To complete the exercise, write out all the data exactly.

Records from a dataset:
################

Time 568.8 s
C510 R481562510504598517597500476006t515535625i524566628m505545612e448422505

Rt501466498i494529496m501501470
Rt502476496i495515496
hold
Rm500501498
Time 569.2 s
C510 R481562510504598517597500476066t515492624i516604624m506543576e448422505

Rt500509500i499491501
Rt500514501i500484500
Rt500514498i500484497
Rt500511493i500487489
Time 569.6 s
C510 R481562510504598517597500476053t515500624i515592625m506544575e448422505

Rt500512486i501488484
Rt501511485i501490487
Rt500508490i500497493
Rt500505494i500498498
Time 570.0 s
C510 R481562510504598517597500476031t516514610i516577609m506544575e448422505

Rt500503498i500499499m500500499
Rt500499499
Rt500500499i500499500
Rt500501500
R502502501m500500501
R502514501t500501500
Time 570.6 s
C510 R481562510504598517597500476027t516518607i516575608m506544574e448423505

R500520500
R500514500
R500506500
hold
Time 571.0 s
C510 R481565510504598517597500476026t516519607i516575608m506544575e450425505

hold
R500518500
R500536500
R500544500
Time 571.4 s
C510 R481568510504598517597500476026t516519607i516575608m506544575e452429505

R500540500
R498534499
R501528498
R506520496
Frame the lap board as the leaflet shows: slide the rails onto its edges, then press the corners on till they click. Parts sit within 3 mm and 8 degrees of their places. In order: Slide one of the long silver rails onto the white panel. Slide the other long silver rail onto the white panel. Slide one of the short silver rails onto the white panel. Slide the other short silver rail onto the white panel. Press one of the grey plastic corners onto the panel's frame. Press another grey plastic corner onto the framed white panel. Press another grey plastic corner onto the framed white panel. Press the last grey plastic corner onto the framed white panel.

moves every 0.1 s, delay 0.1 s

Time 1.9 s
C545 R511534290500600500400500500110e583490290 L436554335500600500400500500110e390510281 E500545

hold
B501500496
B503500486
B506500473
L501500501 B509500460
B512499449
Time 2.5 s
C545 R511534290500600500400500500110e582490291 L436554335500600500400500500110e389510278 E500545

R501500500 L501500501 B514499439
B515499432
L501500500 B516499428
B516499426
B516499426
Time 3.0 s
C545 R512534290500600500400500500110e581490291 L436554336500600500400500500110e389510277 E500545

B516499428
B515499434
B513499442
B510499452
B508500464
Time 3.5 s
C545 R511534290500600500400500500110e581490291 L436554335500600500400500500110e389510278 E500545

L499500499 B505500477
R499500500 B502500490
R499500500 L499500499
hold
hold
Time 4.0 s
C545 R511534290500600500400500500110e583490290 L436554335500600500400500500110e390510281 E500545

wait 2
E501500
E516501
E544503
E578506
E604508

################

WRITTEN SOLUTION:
Time 568.8 s
C510 R481562510504598517597500476006t515535625i524566628m505545612e448422505

Rt501466498i494529496m501501470
Rt502476496i495515496
hold
Rm500501498
Time 569.2 s
C510 R481562510504598517597500476066t515492624i516604624m506543576e448422505

Rt500509500i499491501
Rt500514501i500484500
Rt500514498i500484497
Rt500511493i500487489
Time 569.6 s
C510 R481562510504598517597500476053t515500624i515592625m506544575e448422505

Rt500512486i501488484
Rt501511485i501490487
Rt500508490i500497493
Rt500505494i500498498
Time 570.0 s
C510 R481562510504598517597500476031t516514610i516577609m506544575e448422505

Rt500503498i500499499m500500499
Rt500499499
Rt500500499i500499500
Rt500501500
R502502501m500500501
R502514501t500501500
Time 570.6 s
C510 R481562510504598517597500476027t516518607i516575608m506544574e448423505

R500520500
R500514500
R500506500
hold
Time 571.0 s
C510 R481565510504598517597500476026t516519607i516575608m506544575e450425505

hold
R500518500
R500536500
R500544500
Time 571.4 s
C510 R481568510504598517597500476026t516519607i516575608m506544575e452429505

R500540500
R498534499
R501528498
R506520496
Frame the lap board as the leaflet shows: slide the rails onto its edges, then press the corners on till they click. Parts sit within 3 mm and 8 degrees of their places. In order: Slide one of the long silver rails onto the white panel. Slide the other long silver rail onto the white panel. Slide one of the short silver rails onto the white panel. Slide the other short silver rail onto the white panel. Press one of the grey plastic corners onto the panel's frame. Press another grey plastic corner onto the framed white panel. Press another grey plastic corner onto the framed white panel. Press the last grey plastic corner onto the framed white panel.

moves every 0.1 s, delay 0.1 s

Time 1.9 s
C545 R511534290500600500400500500110e583490290 L436554335500600500400500500110e390510281 E500545

hold
B501500496
B503500486
B506500473
L501500501 B509500460
B512499449
Time 2.5 s
C545 R511534290500600500400500500110e582490291 L436554335500600500400500500110e389510278 E500545

R501500500 L501500501 B514499439
B515499432
L501500500 B516499428
B516499426
B516499426
Time 3.0 s
C545 R512534290500600500400500500110e581490291 L436554336500600500400500500110e389510277 E500545

B516499428
B515499434
B513499442
B510499452
B508500464
Time 3.5 s
C545 R511534290500600500400500500110e581490291 L436554335500600500400500500110e389510278 E500545

L499500499 B505500477
R499500500 B502500490
R499500500 L499500499
hold
hold
Time 4.0 s
C545 R511534290500600500400500500110e583490290 L436554335500600500400500500110e390510281 E500545

wait 2
E501500
E516501
E544503
E578506
E604508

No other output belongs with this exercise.